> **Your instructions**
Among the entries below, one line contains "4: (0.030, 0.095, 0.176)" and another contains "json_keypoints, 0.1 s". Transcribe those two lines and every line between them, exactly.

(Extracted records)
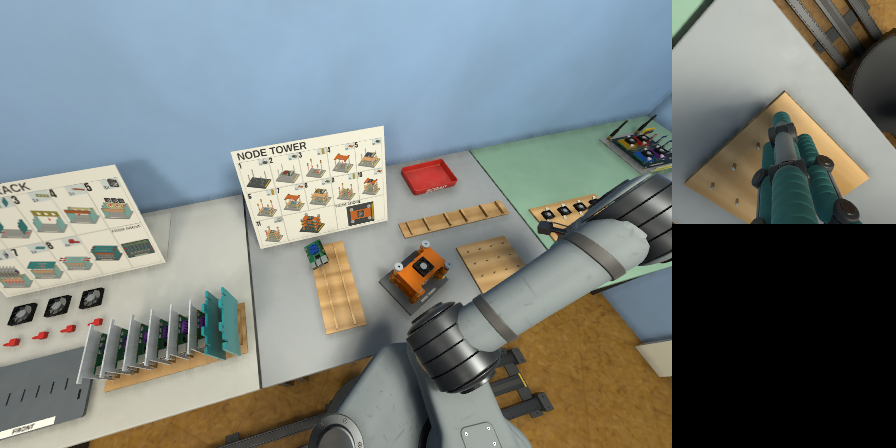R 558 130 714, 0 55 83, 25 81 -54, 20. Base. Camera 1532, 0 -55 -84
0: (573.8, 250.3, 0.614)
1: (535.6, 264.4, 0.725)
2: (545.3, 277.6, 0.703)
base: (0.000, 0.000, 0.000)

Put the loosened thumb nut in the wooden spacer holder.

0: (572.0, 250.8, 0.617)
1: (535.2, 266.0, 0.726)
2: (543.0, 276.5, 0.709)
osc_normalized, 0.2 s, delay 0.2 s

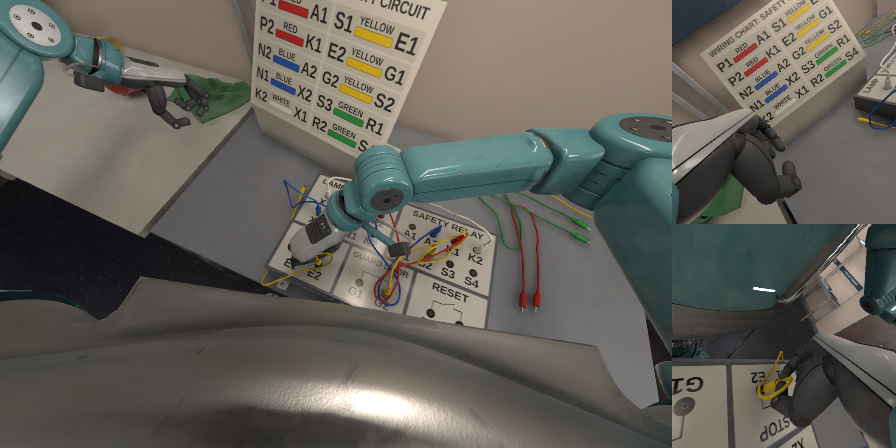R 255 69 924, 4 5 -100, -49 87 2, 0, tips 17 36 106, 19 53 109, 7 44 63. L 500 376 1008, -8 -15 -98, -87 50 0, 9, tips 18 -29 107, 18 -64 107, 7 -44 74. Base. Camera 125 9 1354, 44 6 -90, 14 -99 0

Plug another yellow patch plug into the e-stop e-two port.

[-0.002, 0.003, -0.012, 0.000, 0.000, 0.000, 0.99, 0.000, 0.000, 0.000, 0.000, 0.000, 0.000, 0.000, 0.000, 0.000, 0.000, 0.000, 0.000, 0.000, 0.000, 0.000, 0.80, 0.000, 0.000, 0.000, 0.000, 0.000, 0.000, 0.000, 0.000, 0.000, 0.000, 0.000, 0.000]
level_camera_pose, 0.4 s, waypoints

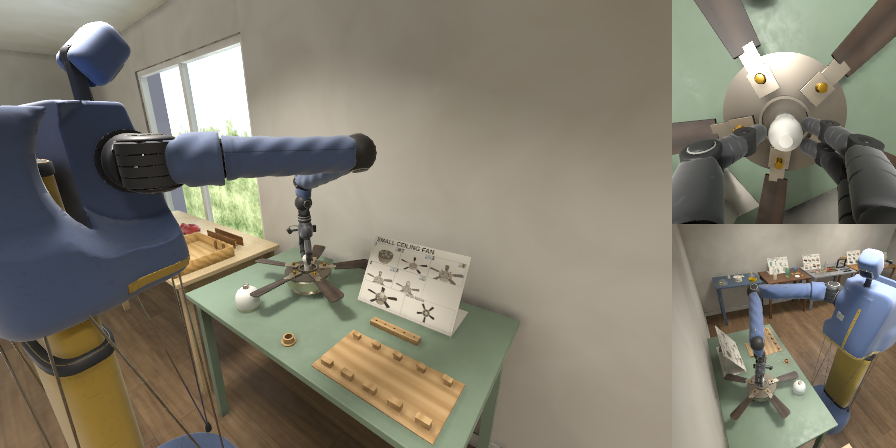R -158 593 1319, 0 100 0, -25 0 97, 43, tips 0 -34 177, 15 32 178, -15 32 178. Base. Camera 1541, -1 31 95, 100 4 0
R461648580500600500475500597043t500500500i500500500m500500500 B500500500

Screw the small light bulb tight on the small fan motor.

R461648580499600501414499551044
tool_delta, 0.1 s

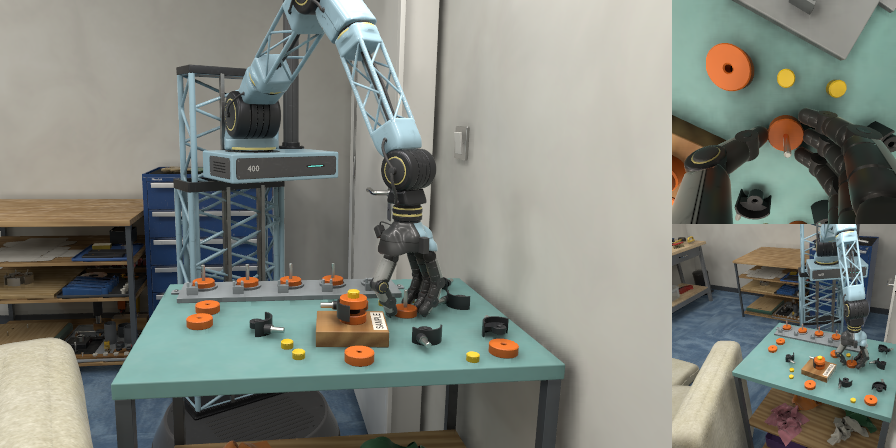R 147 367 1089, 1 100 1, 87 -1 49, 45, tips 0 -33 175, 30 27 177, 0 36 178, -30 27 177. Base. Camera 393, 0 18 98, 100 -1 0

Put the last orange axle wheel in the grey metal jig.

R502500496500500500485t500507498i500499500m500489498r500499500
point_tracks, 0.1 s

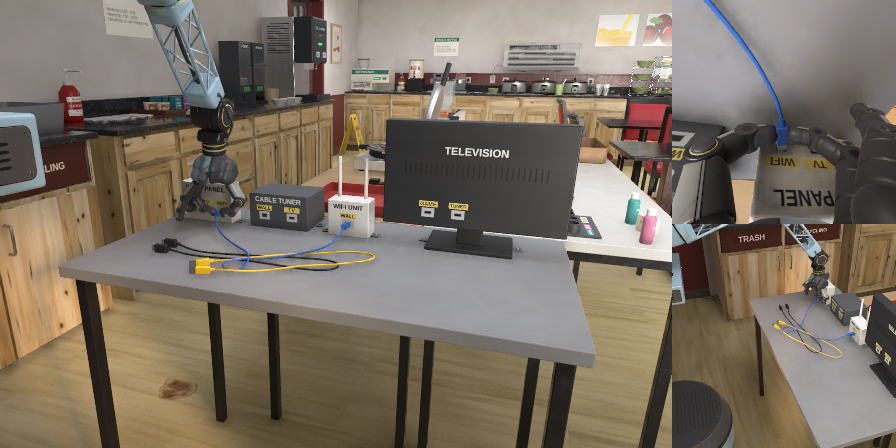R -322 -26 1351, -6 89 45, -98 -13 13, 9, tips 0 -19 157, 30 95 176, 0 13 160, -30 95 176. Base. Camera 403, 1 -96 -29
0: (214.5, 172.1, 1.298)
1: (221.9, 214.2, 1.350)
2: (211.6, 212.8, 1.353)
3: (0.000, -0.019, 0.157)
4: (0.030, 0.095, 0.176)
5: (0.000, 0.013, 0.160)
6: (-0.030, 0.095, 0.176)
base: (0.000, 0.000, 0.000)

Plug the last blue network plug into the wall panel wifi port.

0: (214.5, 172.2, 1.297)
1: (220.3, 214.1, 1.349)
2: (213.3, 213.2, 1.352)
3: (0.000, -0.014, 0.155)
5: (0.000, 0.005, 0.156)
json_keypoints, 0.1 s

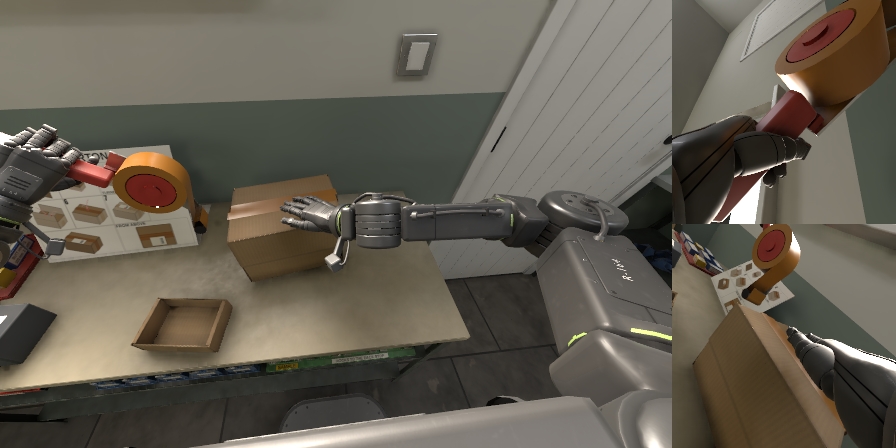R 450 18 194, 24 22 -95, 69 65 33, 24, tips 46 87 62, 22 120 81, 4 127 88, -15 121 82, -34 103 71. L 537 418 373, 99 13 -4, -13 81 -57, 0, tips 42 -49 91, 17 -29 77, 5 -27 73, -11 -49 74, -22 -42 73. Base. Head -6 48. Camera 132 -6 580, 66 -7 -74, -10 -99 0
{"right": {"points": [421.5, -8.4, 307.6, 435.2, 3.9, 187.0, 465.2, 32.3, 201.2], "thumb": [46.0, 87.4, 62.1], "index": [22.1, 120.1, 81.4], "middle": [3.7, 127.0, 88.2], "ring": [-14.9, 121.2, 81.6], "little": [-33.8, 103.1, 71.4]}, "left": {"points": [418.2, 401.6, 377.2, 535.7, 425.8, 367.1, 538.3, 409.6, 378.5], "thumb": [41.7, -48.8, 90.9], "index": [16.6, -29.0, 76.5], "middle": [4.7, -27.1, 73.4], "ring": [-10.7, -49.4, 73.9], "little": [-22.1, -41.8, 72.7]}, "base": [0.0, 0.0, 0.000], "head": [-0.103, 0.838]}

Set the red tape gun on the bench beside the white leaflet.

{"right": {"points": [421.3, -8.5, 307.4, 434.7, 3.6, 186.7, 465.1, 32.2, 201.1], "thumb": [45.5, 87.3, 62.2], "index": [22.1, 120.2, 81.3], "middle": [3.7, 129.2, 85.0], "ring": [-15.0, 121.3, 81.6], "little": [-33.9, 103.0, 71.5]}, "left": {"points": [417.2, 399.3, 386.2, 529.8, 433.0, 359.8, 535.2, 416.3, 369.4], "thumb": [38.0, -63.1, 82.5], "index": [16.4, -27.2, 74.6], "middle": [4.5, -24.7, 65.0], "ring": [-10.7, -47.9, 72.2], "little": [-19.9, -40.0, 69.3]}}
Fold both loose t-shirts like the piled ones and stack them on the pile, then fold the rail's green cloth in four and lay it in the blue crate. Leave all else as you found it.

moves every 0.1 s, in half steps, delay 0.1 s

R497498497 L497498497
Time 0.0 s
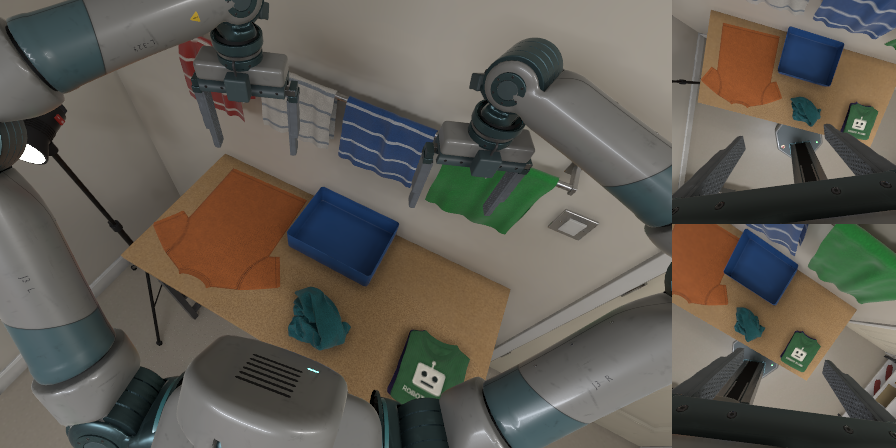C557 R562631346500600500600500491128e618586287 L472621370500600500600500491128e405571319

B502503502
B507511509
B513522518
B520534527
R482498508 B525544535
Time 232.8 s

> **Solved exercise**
4: (0.030, 0.095, 0.176)
5: (0.000, 0.013, 0.160)
6: (-0.030, 0.095, 0.176)
base: (0.000, 0.000, 0.000)

Plug the last blue network plug into the wall panel wifi port.

0: (214.5, 172.2, 1.297)
1: (220.3, 214.1, 1.349)
2: (213.3, 213.2, 1.352)
3: (0.000, -0.014, 0.155)
5: (0.000, 0.005, 0.156)
json_keypoints, 0.1 s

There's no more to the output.